Intervention de Bertrand Badie

Délégation sénatoriale à la prospective — Réunion du 7 mars 2019 à 8h30
Audition de M. Bertrand Badie professeur des universités à l'institut d'études politiques de paris

Bertrand Badie, professeur des Universités à l'Institut d'études politiques de Paris :

Mon métier consiste précisément à chercher à identifier les causes des phénomènes, globales ou individuelles. C'est donc un compliment que vous m'adressez, monsieur le rapporteur, car la rigueur scientifique exige d'hésiter entre cause locale et cause globale !

Je vous rejoins sur le fait que la première vague populiste était liée à la première mondialisation : je l'ai précisé. Discutons à présent du remède, mais soyons modestes car, même en médecine, toutes les pathologies ne se guérissent pas. Or je crains que la pharmacie politique ne contienne pas encore le remède contre le populisme. Je prendrai toutefois votre balle au bond à propos de la souveraineté nationale : je crois que la notion de souveraineté a changé de sens depuis le XIXe siècle, et j'ai très peur des discours souverainistes qui considèrent la souveraineté actuelle comme au temps de Louis-Philippe.

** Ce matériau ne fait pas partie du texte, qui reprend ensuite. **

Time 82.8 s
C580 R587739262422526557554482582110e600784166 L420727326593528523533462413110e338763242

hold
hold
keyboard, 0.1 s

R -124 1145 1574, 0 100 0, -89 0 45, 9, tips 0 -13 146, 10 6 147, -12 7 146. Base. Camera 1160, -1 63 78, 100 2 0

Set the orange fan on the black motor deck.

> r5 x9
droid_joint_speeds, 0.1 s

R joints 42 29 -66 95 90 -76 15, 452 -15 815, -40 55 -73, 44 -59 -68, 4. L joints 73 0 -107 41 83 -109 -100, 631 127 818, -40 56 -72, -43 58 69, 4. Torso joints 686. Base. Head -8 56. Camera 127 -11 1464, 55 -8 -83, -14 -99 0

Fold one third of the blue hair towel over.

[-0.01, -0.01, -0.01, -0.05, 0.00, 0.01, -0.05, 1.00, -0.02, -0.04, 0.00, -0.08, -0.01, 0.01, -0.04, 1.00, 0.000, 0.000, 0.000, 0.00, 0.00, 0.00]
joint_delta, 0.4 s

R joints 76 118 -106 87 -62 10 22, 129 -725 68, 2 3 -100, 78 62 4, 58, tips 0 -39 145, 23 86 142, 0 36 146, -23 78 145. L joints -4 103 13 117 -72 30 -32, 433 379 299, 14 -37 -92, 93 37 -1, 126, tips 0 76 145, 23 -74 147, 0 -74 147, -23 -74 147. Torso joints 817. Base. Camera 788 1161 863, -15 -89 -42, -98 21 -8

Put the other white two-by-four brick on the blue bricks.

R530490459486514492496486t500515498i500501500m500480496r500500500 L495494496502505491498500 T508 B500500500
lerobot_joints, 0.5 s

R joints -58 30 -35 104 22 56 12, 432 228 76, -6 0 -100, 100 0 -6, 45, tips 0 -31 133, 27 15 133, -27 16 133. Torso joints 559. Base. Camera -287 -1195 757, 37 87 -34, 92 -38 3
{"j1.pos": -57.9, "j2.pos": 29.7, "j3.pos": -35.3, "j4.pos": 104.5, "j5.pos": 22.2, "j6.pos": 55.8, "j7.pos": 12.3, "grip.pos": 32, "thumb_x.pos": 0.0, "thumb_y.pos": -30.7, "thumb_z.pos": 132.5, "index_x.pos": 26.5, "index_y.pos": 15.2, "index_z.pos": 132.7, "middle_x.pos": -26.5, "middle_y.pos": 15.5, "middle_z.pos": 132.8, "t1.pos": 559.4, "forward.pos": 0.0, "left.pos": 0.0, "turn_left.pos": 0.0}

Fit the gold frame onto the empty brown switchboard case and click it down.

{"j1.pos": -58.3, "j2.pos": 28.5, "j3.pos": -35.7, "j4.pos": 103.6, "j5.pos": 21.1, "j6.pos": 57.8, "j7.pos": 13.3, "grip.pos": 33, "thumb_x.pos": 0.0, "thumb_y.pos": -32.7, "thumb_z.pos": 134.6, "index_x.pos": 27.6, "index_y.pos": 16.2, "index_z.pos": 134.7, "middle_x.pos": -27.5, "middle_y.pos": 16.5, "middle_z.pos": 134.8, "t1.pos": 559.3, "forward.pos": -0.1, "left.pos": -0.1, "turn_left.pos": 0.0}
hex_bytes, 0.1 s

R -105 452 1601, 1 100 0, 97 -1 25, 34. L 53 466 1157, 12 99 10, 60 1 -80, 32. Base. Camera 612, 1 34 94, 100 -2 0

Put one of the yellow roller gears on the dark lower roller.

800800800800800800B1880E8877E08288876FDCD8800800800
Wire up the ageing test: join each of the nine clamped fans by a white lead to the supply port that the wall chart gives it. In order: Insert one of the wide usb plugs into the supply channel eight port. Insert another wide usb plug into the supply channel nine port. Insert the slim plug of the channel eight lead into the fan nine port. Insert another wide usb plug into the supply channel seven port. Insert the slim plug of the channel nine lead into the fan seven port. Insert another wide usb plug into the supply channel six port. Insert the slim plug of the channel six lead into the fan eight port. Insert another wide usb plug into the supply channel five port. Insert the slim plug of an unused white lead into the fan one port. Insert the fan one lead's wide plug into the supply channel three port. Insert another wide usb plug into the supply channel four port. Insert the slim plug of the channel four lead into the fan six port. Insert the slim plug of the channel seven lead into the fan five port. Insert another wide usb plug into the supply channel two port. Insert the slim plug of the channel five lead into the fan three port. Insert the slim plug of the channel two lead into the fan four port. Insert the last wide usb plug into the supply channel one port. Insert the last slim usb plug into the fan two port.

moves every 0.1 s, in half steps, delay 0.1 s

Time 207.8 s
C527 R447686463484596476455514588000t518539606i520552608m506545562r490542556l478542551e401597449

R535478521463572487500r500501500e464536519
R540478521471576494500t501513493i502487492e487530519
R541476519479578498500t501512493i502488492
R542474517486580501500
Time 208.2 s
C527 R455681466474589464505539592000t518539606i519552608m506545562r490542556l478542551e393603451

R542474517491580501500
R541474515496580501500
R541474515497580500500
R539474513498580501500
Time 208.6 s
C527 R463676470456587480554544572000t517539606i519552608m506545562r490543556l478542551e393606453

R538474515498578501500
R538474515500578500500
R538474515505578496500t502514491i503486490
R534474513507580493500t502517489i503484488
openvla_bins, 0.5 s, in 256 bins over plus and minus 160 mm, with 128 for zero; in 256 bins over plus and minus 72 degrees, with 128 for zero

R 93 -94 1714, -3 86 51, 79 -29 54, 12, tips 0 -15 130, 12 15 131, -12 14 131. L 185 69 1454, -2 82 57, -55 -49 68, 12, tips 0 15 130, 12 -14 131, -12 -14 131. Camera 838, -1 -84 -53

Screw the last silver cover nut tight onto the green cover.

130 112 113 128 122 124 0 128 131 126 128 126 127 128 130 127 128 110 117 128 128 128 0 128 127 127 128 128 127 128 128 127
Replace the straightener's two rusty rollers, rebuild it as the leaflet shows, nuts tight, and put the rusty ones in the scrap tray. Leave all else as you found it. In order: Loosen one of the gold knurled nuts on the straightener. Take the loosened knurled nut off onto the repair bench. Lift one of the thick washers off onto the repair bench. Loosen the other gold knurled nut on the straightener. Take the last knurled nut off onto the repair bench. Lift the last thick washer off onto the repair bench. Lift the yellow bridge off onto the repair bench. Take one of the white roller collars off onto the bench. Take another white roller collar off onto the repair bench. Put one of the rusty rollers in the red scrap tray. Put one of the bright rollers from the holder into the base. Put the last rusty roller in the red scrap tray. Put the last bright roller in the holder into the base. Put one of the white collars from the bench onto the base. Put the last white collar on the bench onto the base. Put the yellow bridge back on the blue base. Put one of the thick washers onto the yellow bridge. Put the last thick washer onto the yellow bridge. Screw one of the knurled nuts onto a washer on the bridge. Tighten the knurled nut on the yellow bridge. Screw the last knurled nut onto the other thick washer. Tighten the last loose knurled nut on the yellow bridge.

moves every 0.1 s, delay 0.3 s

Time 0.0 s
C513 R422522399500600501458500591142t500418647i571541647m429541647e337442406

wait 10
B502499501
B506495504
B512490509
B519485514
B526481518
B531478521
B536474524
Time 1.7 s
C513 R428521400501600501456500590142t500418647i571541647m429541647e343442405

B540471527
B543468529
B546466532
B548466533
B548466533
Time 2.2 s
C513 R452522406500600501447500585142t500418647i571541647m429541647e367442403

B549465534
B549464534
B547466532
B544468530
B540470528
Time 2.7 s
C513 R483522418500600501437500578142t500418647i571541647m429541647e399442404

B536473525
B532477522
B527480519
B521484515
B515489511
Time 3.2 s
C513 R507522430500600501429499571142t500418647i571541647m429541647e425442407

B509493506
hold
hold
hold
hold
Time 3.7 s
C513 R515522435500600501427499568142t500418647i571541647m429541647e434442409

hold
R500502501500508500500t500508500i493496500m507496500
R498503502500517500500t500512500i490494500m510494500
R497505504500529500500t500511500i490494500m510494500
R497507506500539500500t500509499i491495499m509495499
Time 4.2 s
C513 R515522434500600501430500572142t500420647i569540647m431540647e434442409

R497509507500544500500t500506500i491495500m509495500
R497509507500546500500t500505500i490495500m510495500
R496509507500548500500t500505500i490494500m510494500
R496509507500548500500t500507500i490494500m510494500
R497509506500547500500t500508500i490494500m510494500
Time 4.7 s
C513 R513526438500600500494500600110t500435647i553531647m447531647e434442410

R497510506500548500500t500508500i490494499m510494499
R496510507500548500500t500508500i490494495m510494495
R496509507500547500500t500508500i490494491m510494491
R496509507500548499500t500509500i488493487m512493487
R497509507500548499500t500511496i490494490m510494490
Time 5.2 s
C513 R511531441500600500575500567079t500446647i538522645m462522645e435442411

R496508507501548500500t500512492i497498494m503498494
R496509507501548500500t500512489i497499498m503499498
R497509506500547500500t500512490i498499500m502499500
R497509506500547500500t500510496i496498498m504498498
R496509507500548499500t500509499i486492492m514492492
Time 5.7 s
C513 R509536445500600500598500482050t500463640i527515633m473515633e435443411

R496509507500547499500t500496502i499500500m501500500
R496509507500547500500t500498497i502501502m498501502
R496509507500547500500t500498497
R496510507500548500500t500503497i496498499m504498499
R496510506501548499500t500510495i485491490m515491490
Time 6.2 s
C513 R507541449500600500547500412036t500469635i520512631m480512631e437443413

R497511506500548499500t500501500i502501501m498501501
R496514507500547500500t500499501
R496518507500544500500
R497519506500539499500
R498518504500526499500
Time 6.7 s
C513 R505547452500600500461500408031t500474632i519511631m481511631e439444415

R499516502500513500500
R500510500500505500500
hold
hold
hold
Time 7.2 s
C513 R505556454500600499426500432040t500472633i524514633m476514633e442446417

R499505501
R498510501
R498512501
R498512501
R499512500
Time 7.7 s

S'il est vrai que la souveraineté nationale reste une matrice, tout l'art politique consiste à lui faire tirer les conséquences des transformations du contexte international, et ce n'est pas nouveau. Et cela n'a hélas pas été fait au moment opportun, dans les années 1960 ou 1970. Je pense qu'en France, l'homme qui a le mieux compris ce nouveau contexte est le général de Gaulle, qui avait en effet vu dès son arrivée au pouvoir que l'avenir du système international ne se jouait pas sur la pérennisation du clivage est-ouest, mais dans le rapport nord-sud. D'où sa politique arabe, son voyage en Amérique latine ou la reconnaissance de la Chine. Or ce travail n'a pas été poursuivi ! Il est tout de même extraordinaire que, pour résoudre les crises mondiales, nous ne soyons pas capables de construire un partenariat avec la Chine, qui est tout de même la puissance déterminante de l'avenir. J'ai souvenir d'une réception à l'ambassade de Chine en octobre 2017 au cours de laquelle l'ambassadeur de Chine avait salué le caractère exemplaire des relations franco-chinoises, car le président Macron, depuis son élection, s'était entretenu cinq minutes au téléphone avec le président Xi Jinping... Manière très diplomatique de dire que quelque chose ne va pas ! Bref, il aurait fallu mettre la souveraineté nationale davantage en marche - sans jeu de mots, bien sûr.